Он осваивает некое, ещё неопределённое вполне, основное событие своей современности, прививает к себе и испытывает на себе его хронику, саму болезнь – с целью найти противоядие. Так иной врач, открывает новое лекарство, испытывая болезнь на себе.

Поэт (волей-неволей) «берет на себя» бессознательное своего народа, испытывая зло, добросовестно пытаясь его выразить, осознать, тем самым и преодолеть.

Неверно сводить сказанное, написанное поэтом к его личным, несовершенным пристрастиям – важно то, насколько талантливо и верно он фигурально «истолковывает», выражает сам этот дух времени относительно ценностей вечной Природы, утрата интуиции такой живой Природы будет окончательной катастрофой – сначала для поэта, а следом и для всего его народа. Поэтому, поэт – барометр жизни. Если на нём застывшая вечность, значит, давно пора менять лошадей.

3

О поэтике Александра Банникова мы не распространялись особо. Её читатель итак не обойдёт стороной. Но скажем несколько слов и о выразительной стороне дела поэта.
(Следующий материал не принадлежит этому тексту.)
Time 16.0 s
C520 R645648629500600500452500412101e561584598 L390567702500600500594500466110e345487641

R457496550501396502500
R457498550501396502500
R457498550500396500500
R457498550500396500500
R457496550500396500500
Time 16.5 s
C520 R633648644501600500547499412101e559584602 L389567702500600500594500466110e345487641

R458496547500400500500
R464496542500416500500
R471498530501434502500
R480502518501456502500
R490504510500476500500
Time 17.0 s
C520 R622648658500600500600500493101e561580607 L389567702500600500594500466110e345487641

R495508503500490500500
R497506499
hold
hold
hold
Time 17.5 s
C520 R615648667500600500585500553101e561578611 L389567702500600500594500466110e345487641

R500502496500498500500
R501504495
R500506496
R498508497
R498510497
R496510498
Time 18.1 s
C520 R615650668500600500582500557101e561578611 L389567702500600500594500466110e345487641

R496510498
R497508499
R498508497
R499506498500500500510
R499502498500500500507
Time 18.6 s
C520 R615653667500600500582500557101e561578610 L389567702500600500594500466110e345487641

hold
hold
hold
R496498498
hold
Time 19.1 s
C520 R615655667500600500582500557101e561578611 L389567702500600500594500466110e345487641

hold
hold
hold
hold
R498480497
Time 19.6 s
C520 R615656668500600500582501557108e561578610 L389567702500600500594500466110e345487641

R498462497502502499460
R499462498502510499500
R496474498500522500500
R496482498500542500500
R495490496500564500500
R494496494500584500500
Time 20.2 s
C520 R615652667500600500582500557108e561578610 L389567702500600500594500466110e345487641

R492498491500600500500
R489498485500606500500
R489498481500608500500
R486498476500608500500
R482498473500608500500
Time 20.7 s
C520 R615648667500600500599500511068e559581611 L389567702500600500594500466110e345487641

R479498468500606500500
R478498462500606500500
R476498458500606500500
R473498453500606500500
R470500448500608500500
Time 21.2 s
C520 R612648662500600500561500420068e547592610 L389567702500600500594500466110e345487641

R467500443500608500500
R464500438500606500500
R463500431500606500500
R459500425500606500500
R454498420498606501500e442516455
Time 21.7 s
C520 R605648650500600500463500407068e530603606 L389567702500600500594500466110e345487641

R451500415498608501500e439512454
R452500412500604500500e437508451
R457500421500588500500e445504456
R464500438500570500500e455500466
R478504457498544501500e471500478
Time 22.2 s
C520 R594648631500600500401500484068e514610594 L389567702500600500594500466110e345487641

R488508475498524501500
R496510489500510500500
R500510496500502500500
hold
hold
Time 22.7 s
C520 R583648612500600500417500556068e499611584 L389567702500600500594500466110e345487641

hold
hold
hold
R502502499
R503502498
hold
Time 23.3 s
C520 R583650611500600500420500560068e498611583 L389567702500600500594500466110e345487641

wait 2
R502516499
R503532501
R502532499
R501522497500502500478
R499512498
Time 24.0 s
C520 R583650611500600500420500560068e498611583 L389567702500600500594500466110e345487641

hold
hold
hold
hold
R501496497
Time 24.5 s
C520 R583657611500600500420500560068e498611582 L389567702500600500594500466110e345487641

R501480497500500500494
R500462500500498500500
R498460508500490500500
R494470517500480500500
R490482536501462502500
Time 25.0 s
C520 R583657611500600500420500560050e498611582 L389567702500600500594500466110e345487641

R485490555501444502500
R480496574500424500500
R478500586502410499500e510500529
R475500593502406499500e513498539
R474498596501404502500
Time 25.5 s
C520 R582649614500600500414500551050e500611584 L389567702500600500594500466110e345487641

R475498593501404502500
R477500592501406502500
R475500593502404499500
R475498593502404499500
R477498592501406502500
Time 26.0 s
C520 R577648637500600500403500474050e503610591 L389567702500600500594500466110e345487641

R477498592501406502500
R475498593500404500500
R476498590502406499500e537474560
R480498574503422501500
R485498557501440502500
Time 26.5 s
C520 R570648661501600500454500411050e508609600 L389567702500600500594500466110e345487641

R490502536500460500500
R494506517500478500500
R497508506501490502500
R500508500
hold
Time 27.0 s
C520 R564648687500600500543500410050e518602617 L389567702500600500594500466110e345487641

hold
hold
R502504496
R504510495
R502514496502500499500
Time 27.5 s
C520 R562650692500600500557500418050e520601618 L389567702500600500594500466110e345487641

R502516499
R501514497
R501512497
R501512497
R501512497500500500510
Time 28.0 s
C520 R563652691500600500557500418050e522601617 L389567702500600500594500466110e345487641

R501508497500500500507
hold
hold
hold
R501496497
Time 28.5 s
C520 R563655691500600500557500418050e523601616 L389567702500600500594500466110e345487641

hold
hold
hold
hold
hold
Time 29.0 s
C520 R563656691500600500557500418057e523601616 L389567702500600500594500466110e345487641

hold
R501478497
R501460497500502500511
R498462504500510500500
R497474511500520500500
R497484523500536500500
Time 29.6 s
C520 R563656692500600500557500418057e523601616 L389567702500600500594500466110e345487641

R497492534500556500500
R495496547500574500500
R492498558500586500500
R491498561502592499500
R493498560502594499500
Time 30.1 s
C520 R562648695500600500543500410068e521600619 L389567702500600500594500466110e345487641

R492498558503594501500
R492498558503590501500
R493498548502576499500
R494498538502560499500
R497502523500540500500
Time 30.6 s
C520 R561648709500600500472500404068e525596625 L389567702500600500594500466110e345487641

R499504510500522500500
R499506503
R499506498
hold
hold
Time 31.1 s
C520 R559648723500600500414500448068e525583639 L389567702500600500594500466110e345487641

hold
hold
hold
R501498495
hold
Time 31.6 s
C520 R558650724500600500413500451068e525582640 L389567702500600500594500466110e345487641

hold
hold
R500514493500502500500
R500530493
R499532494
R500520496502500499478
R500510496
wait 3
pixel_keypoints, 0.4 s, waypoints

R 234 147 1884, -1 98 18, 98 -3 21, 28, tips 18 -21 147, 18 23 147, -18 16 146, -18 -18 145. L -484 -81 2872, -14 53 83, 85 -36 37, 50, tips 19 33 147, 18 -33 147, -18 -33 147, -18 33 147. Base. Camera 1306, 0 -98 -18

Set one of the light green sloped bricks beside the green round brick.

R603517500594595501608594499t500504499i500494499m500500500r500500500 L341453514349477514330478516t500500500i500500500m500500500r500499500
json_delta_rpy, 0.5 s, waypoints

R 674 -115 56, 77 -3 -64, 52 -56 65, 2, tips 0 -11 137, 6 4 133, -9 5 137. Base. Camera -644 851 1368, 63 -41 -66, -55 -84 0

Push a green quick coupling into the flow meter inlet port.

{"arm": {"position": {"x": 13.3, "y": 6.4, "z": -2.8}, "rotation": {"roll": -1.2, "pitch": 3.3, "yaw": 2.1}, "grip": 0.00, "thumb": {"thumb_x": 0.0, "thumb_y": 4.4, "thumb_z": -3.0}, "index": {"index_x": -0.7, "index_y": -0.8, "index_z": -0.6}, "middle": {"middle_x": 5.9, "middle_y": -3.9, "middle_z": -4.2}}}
А. Банников художественно мыслит – зримо, зорко. Образно. Бесстрашно разбирает сам распад, разложение среды существования. На поэте лежит вся тяжесть этого распада (такова участь настоящего поэта). Видно, с каким трудом и мучениями он ворочает продукты распада. Преодолевая нечеловеческое напряжение, он упорно пытается свести воедино разрозненные конструкты былой экзистенции. Возникают порой ассоциации как будто случайные, в которые не просто вдуматься читателю и самому автору. Это упрямая, отчаянная попытка еще живого, теплого куска одушевленной человеческой плоти удержать разлетающиеся, остывающие частицы авторского Я и Мира, с которым, будучи тесно спаянным, поэт вместе и распадается. Перед нами возникают образы:

«Снежинки, прищурясь, как веки стрелка, / метятся, чтобы в свет фонаря / влететь – и блеснуть…Как душа старика, / себя вспоминает ночь ноября:…В чужих / воспоминаньях нам места обычно / всегда не хватает. (Зато мы во лжи / чьей-нибудь будем главной добычей.) / Всплывают обломки мира и песен / из старых бараков – тонущих… Как площадь – / моя неизвестность…/ …Мера пространства – / настриженный веками взгляд. /…Обломок звезды за глаза потянул – / туда не хочу… И в коленную чашечку / боль от падения льется…/Тут слово кончается – /внятной молитве не внемлет пространство».

Поэт выражает эту бессловесность, даже внемолитвенность мертвого пространства, окружившего его. Высказывает и саму его немоту, тьму внешнюю через образы её глубоко внутреннего, собственного переживания и осмысления. Парадоксально он схватывает всё случившееся с ним и с миром единственным орудием, имеющимся в распоряжении поэта – художественно изощрённым словом. Он как бы заговаривает саму смерть, сохраняя, удерживая из последних сил на её зыбкой границе – необратимо уходящую, зашедшую за точку возврата, стремительно распадающуюся жизнь. Поэт, точка сборки и разложения человечества.